Dr. Rakesh Kumar is one of the Best ACL Repair surgeons in Faridabad (Delhi NCR).
General Considerations
Progression ought to be based on careful monitoring by the Physical Therapist of the patient’s useful status.
Early emphasis on achieving full extension equal to the opposite side (including hyperextension within normal range, 10*).
Avoid direct palpation and mobilization on incisions/portals for 5 weeks.
No cutting or twisting until then cleared by Sports Test I.
No resisted leg extension machines (isotonic or isokinetic) at any point in the rehab process.
Patients should be well conscious that healing and tissue maturation continue to take place for 1 year after surgery.
Patients are given Sports Test I at 3 months, Sports Test II at 6 months, and Sports Test III at 1 year.
Weeks 1 – 2
Nurse apt on day 2 for dressing change and review of the home-based program.
Ice/elevation every 2 hours for 15 minutes to minimize edema and increase healing (please refer to the Icing handout).
Manual
Bland tissue treatment to quads, popliteal fossa, suprapatellar pouch, iliotibial band, and Hoffa’s fat pad. Extensive patellar mobilization.
No direct scar mobilization x 5 weeks.
Exercises
The seated edge of the bed dangles for knee flexion; prop for knee extension.
Gait training progression towards minimizing Assistive Devices (walker, crutches, etc).
Upper body conditioning, well-leg stationary cycling, or Upper Body Ergometer.
Quad sets/straight leg raises, hip abduction, calf presses, glut sets, and core exercises.
Goals
Range of motion: 0-90 degrees.
Gait weight-bearing as tolerated.
Pain < 3/10. Minimal Edema.
Good quality gait with the least amount of Assistive Devices.
Weeks 2 – 4
Suture removal on days 12-15.
Walking for exercise for 20-25 minutes if no limp or swelling is present.
Manual
No direct scar mobilization x 4 weeks.
Extensive patellar mobilization.
Exercises
Range of motion and functional strengthening exercises:
Squats/Leg Press, Bridges/Hamstring Curls.

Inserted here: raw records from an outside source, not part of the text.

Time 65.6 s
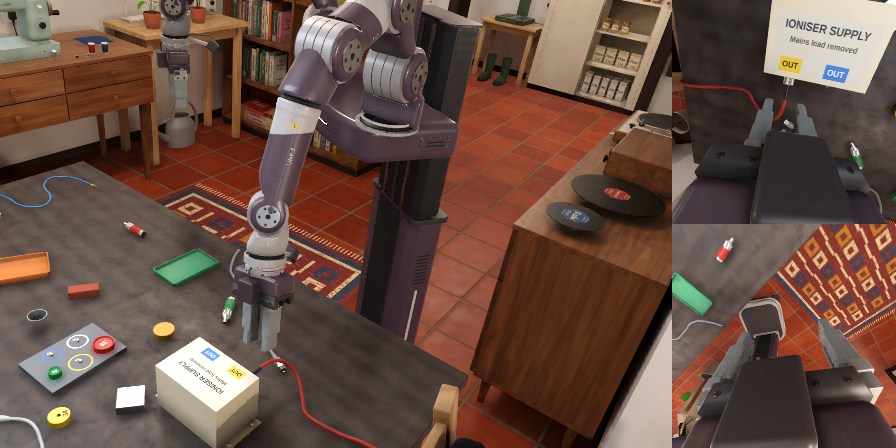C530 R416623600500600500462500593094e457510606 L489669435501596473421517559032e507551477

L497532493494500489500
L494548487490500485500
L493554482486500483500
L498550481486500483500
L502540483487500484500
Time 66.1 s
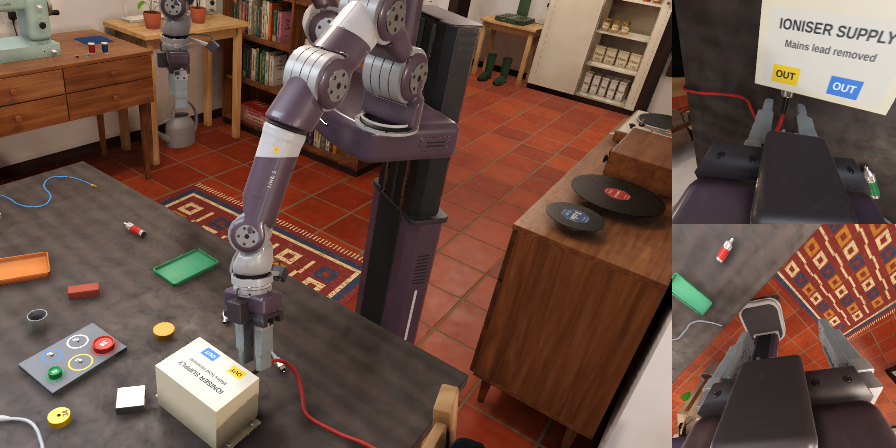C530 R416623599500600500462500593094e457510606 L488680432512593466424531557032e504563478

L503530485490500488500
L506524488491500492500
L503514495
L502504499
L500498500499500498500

2” step up/down, acute core training.
Goals
Active range of motion equals extension to the uninvolved side and flexion to 120 degrees. No edema. Full weight-bearing; general gait without assistive device. Single leg balance for 60 seconds on a level surface.
Weeks 4 – 6
Walk up to 1 hour for work out.
Exercises
Emphasize self-stretching to both lower extremities.
Increase the intensity of resistance activities (i.e. standing resisted squats, lunges, etc.).
Increase single-leg potency, and challenge proprioceptive training.
Goals
A Full Range Of Motion is equivalent to the uninvolved leg.
Perform a 4-inch step-down.
Bike with minimal resistance for 20-30 minutes (in the saddle), Elliptical, walking for 30 minutes, water-walking.
Weeks 6 – 10
Manual
Soft tissue mobilization and joint mobilization as required.
Exercises
Add lateral training Works out (lateral step-ups, step-over lunges).
Initiate tri-planar activities with the exception of closed-chain rotation (pivots).
No pivoting or cutting.
Goals
Activities should be pain-free.
Able to dismount stairs, double leg squat hold for >1 minute.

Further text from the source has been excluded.